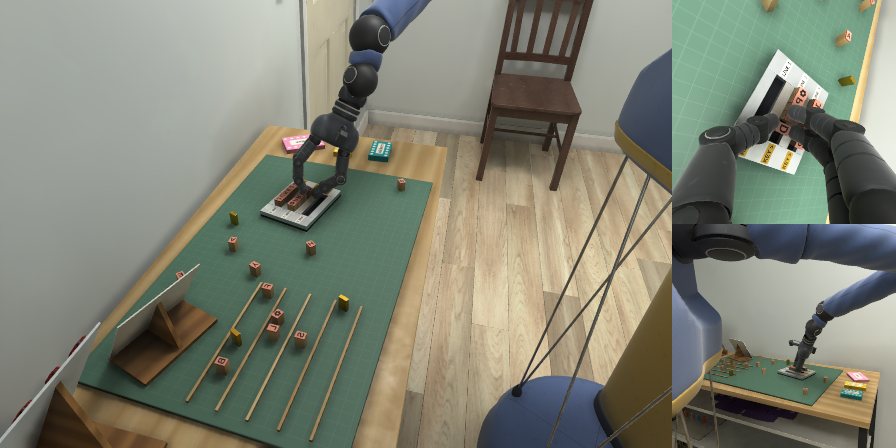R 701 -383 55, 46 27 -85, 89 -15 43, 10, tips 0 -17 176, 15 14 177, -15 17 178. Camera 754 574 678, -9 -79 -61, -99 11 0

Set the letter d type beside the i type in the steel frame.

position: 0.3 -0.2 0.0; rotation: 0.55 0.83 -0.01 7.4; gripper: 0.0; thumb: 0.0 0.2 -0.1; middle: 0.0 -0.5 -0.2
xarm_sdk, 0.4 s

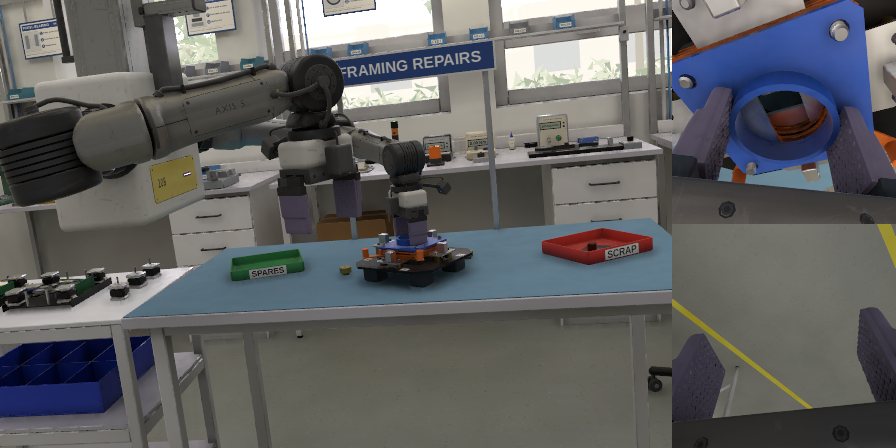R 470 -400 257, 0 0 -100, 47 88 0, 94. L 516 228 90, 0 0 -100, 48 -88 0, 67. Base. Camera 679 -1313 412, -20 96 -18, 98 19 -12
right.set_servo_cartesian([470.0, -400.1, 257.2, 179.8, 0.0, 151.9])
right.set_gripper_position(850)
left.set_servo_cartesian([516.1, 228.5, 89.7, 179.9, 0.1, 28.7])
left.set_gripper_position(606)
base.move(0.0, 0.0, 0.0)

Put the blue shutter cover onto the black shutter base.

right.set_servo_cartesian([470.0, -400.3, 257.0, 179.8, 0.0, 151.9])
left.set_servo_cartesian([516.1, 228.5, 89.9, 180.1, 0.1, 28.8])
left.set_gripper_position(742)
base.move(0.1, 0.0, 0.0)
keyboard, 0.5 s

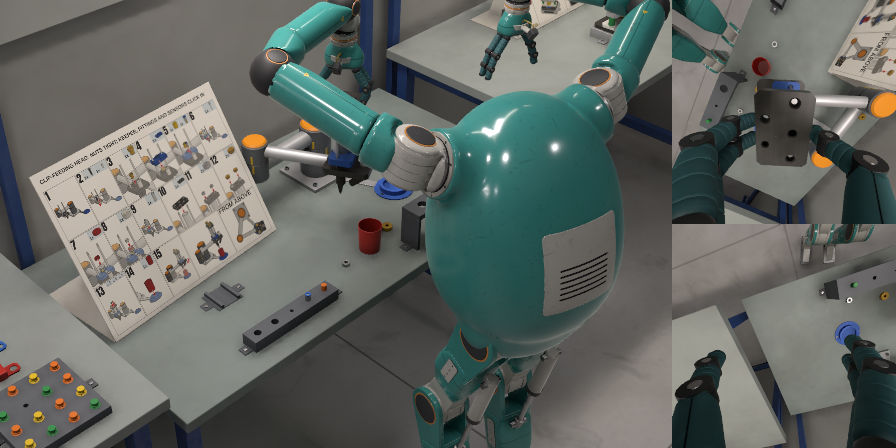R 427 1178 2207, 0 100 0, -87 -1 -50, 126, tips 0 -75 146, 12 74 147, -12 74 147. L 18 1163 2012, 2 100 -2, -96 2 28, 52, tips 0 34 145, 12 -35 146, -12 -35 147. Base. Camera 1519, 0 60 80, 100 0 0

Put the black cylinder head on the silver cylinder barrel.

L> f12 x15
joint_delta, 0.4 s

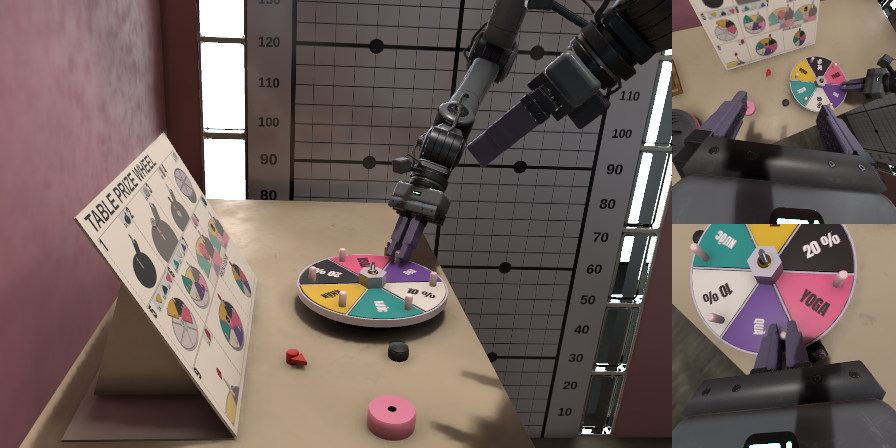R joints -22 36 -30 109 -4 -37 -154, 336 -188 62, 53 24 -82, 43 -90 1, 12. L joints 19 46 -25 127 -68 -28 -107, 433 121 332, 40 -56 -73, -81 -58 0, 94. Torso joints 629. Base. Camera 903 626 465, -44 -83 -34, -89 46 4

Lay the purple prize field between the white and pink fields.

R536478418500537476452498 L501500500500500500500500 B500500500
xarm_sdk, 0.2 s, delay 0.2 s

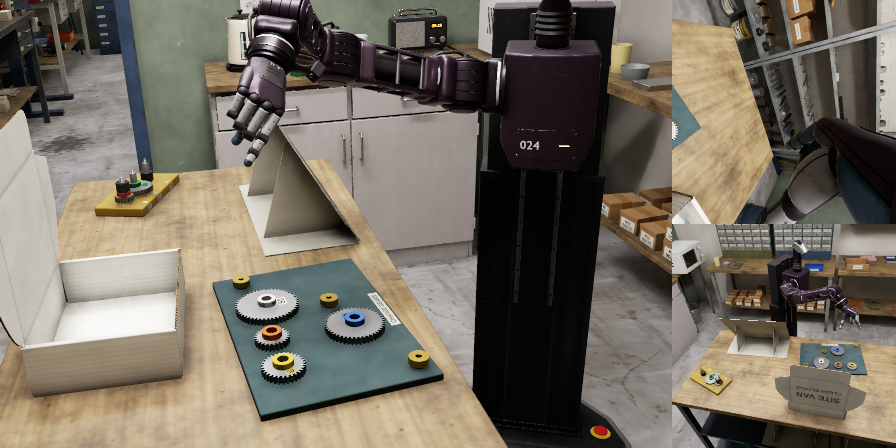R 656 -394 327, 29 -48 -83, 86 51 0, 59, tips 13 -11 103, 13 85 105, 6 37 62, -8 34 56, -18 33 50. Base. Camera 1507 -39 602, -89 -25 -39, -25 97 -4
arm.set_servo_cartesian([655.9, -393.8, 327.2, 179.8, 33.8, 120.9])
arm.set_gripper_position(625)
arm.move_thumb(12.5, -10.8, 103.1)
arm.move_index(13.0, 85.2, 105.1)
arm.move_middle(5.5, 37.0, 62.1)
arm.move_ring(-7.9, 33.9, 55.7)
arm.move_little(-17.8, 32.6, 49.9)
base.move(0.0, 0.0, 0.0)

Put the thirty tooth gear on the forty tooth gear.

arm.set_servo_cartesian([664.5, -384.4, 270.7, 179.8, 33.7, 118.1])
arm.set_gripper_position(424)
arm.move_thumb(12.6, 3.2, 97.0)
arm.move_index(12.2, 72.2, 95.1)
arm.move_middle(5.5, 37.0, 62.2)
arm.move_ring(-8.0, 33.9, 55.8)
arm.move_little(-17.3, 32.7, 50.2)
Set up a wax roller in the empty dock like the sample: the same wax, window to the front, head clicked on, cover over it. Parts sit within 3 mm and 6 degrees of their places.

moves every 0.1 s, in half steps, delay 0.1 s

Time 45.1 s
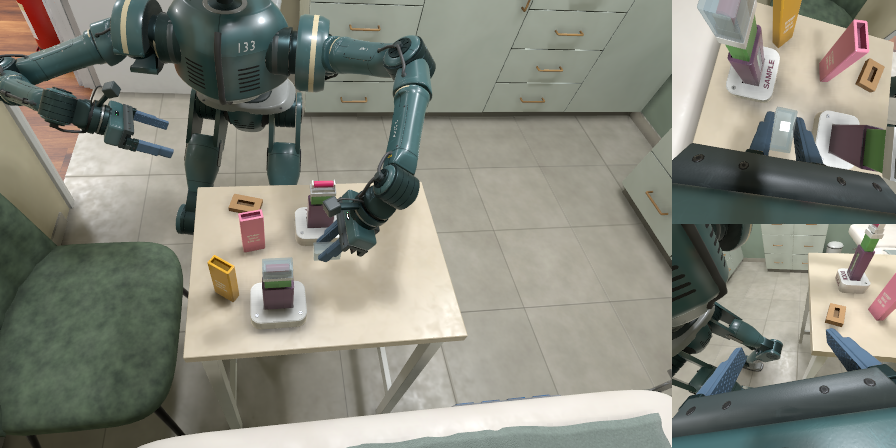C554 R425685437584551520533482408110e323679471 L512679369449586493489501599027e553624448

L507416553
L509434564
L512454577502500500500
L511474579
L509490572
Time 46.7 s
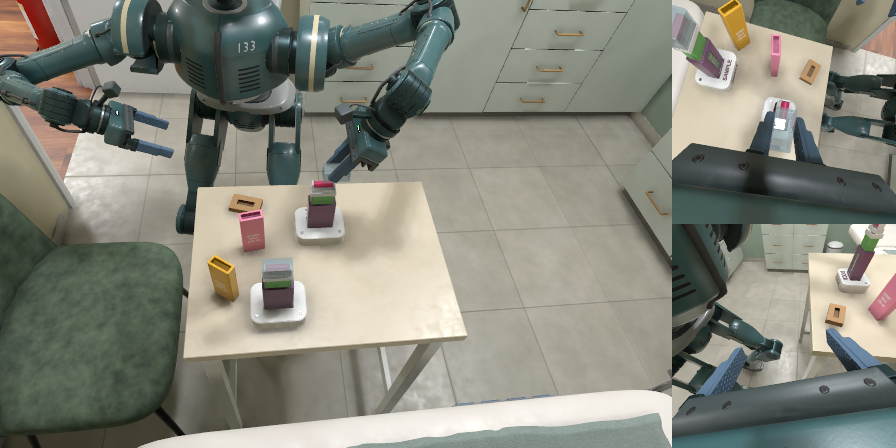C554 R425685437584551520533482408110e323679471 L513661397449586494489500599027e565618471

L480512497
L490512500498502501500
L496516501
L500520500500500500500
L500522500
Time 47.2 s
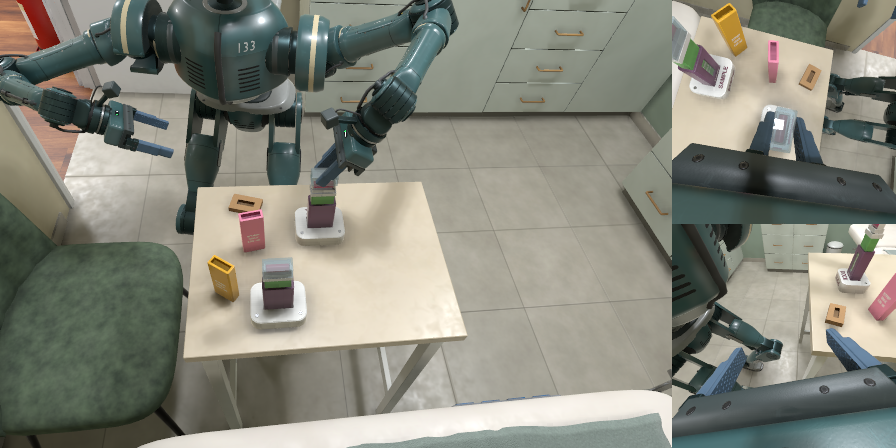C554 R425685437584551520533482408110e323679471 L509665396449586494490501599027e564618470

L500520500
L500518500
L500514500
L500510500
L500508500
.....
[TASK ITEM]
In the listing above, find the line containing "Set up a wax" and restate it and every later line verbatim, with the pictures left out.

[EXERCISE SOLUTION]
Set up a wax roller in the empty dock like the sample: the same wax, window to the front, head clicked on, cover over it. Parts sit within 3 mm and 6 degrees of their places.

moves every 0.1 s, in half steps, delay 0.1 s

Time 45.1 s
C554 R425685437584551520533482408110e323679471 L512679369449586493489501599027e553624448

L507416553
L509434564
L512454577502500500500
L511474579
L509490572
Time 46.7 s
C554 R425685437584551520533482408110e323679471 L513661397449586494489500599027e565618471

L480512497
L490512500498502501500
L496516501
L500520500500500500500
L500522500
Time 47.2 s
C554 R425685437584551520533482408110e323679471 L509665396449586494490501599027e564618470

L500520500
L500518500
L500514500
L500510500
L500508500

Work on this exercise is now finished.